Through Sir Benjamin Hammet*, Coxhead was introduced to John Mortlock who, when he gave up the patronage of Cambridge to the 4th Duke of Rutland in 1787, stipulated for Coxhead to come in at the next general election. It would appear that Coxhead had paid £3,000 in advance. This was modified on the suggestion of Rutland’s plenipotentiary, the bishop of Ferns, in order to make the transfer of interest less obvious, and Hammet agreed that Coxhead should be returned for Bramber. After the bishop’s death Coxhead was ‘fearful of anything being misunderstood’, so Hammet introduced him to the duchess and the arrangement was confirmed ‘with the addition on the part of Sir B. H. of Mr C.’s being friendly to Mr Pitt’s and the Rutland interest, which was no part of the original engagement’.2

Coxhead accordingly supported the ministry.
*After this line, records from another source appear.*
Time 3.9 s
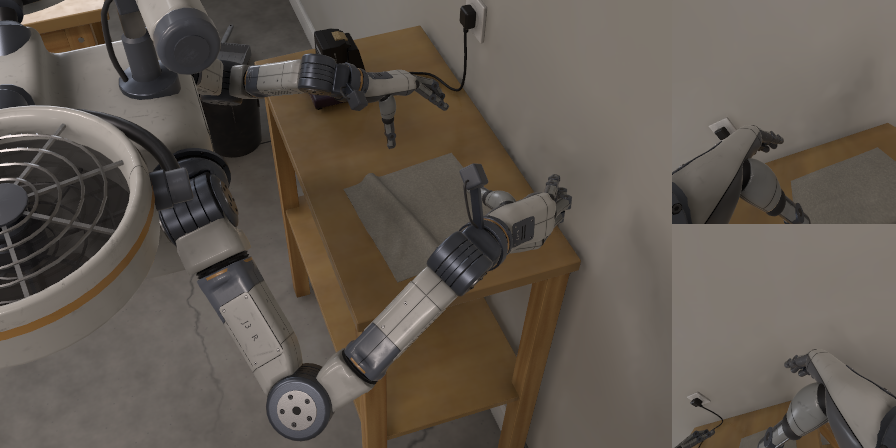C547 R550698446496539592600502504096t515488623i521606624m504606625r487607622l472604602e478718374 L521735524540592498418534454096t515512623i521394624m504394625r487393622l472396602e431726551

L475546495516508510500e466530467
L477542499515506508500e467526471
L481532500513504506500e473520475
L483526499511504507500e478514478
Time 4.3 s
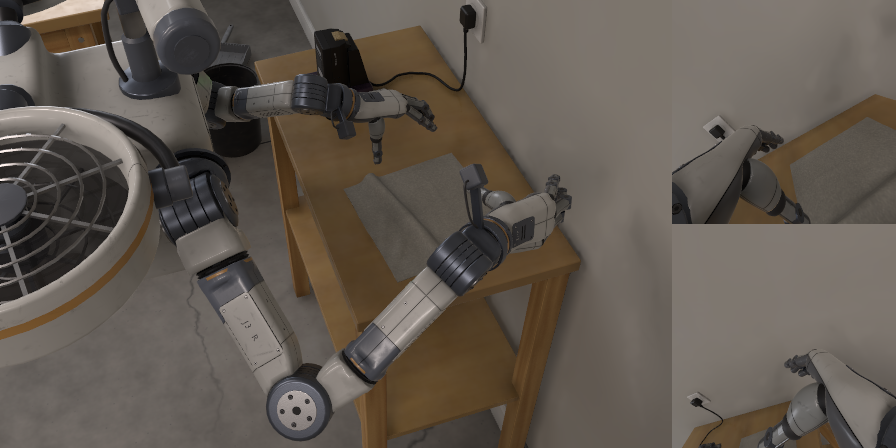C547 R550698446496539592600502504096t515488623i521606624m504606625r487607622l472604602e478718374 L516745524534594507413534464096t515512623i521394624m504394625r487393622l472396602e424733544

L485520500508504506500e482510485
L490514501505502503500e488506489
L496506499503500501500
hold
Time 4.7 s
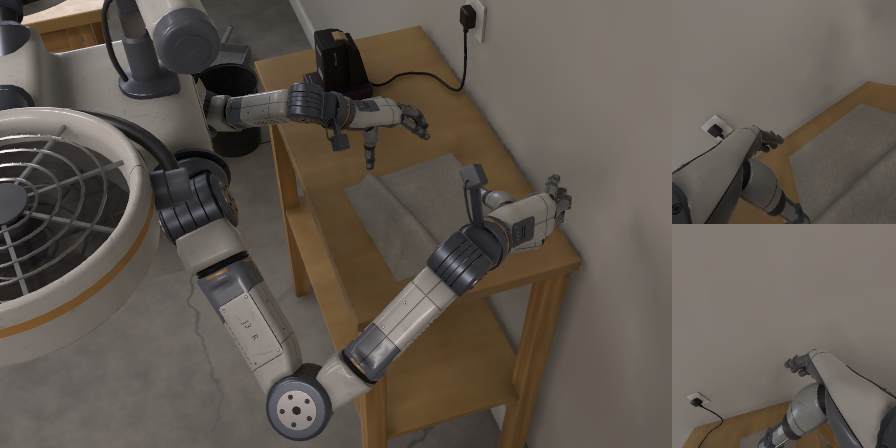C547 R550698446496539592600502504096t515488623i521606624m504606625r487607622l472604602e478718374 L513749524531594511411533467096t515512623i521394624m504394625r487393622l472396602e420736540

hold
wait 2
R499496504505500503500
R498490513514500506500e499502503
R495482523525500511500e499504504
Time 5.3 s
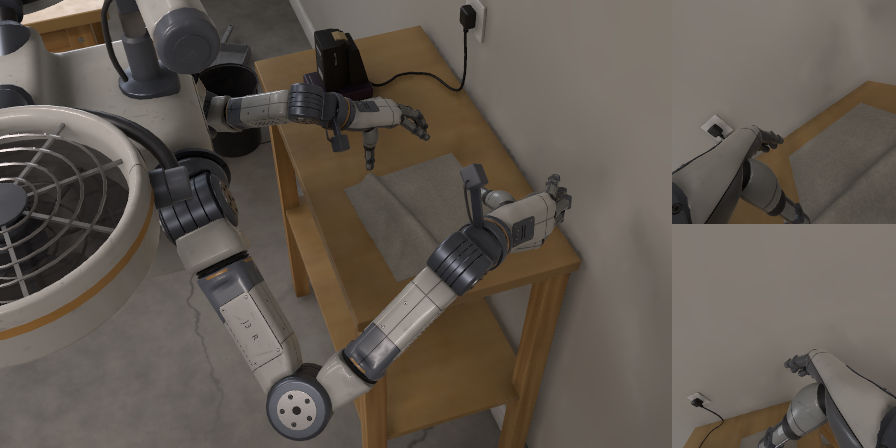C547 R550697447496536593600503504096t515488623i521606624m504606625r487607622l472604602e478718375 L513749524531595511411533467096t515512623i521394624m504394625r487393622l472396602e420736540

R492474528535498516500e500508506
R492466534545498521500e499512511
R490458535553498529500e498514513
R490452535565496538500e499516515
He was listed hostile to the repeal of the Test Act in Scotland in 1791. His only speech, it seems, was on 12 Feb. 1796, on Whitbread’s labourers’ wages bill, when he praised Pitt and assured the House from his own knowledge that the farmers and gentry of Worcestershire were as forward in relieving the poor as those of any other county. It was evidently not the intention to bring in Coxhead again for Bramber;3 but in February 1796 he again expressed his wish of the previous year to vacate, because his health and that of his wife obliged him ‘to live very much in the country’ (at Epping) so that he was unable to attend the House. He suggested that Hammet’s son should occupy the seat for the remainder of that Parliament, but the young Duke of Rutland’s guardians were averse to this, so Coxhead retained his seat until the dissolution. The duchess, who had no other nominee in mind, seemed ‘to wish that Sir Thomas Coxhead might continue his seat, though he cannot attend the House’.4

In his will Coxhead, who had subscribed £1,000 to the loyalty loan for 1797, and had two votes as an East India company stockholder by 1806, bequeathed £30,000 to his wife in lieu of ‘dower and thirds’, (she predeceased him) and left the bulk of his estate between his two illegitimate sons. He died 24 Nov. 1811, ‘aged 77’.5

Ref Volumes: 1790-1820

Author: M. H. Port

Notes

  • 1. VCH Essex , iv. 268.
  • 2. PRO 30/8/112, f. 159; Add. 35393, f. 49.
  • 3. PRO 30/8/174, f. 265.
  • 4. PRO 30/8/112, ff. 213-16.
  • 5. PCC 525 Crickitt; Gent. Mag. (1811), ii. 590.